Al Berman’s Reputational Risk Lessons –From Wells Fargo to Uber
Organizations are constantly trying to measure reputational risk. Perspectives range from “any publicity is good publicity” to “no publicity is good publicity.” The real issue is not the amount of negative actions or comments that bring attention to an organization’s reputation, but rather the tangible impacts upon the organization resulting from the reputational damage. The impacts should be quantifiable as well as objective so that the response can be proportional.
Take the case of Wells Fargo and its CEO John Stumpf. The story of fraudulent credit card accounts and other unethical, unscrupulous, and illegal activities designed to enhance performance numbers that resulted in larger bonuses (around $125 million) clearly harmed Wells Fargo’s reputation. But the tipping point for John Stumpf was when the State of California which conducts $2 trillion in annual banking transactions and manages a $75 billion investment pool, announced it would cease doing business with Wells Fargo.
Losing one of Wells Fargo’s biggest customers (a very tangible and quantifiable impact) forced John Stumpf to retire and forfeit a $41 million bonus. Lose a big customer as a result of reputational damage and you lose your job. Seems like a proportionate response.
So, quantifying the impact associated with reputational risk allows for creating a response to try to mitigate the damage. This seems easy to understand. It is a transactional response to a specific incident.

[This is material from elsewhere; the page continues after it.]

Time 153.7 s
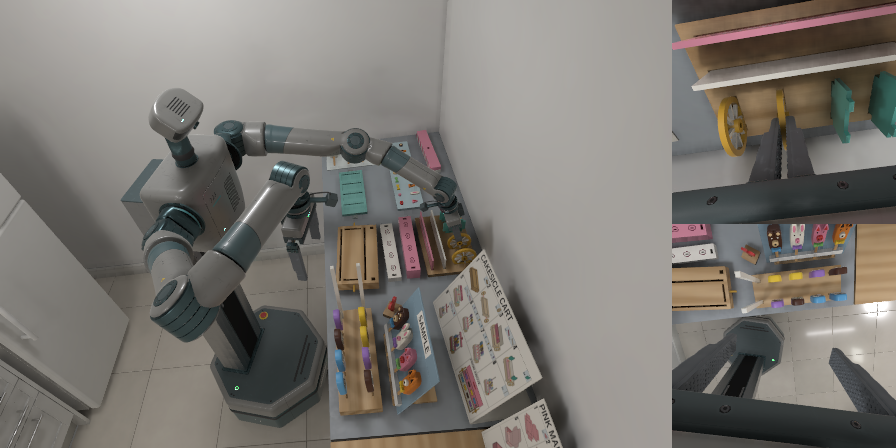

But how do you respond to reputational risk, when there are no direct consequences? Take Uber’s CEO Travis Kalanick, a hard charging, determined personality who has led the ride sharing service to a valuation greater than Ford, GM, and BMW ($60+ billion). Kalanick has upset governments by bending the rules. He has also used psychological tricks to push Uber’s driver and legal battles over Uber’s self-driving car design. Both of these have contributed to Kalanick’s problems — problems so severe that he was forced to resign under pressure from his investors.
The reputational issue has not had a direct financial impact. Volume and revenue are up – admittedly, Uber continues to lose money, but that is not a result of its reputational issues. It would appear that investors felt they needed a seasoned CEO to get Uber to the next level, and the recent reputational damage precipitated their action. So, in this case it was the future impact that would be caused by continuing with the current leadership that forced Kalanick’s demise. The group seeking to bring in an experienced CEO sees Kalanick’s actions as supporting their case.
In this case, the concern is for the long-term effect that continued problems may do irreparable harm (such as losing market share). The loss is not seen in a single transaction, but the effects of the future on both the demand side (customers) and supply side (drivers).
The more interesting outcome will be seen in the future of Uber. Just remember – there once was a company that felt that it had to make a similar change and bring in a seasoned CEO to harness the antics of an entrepreneur. In the end, they went back to Steve Jobs.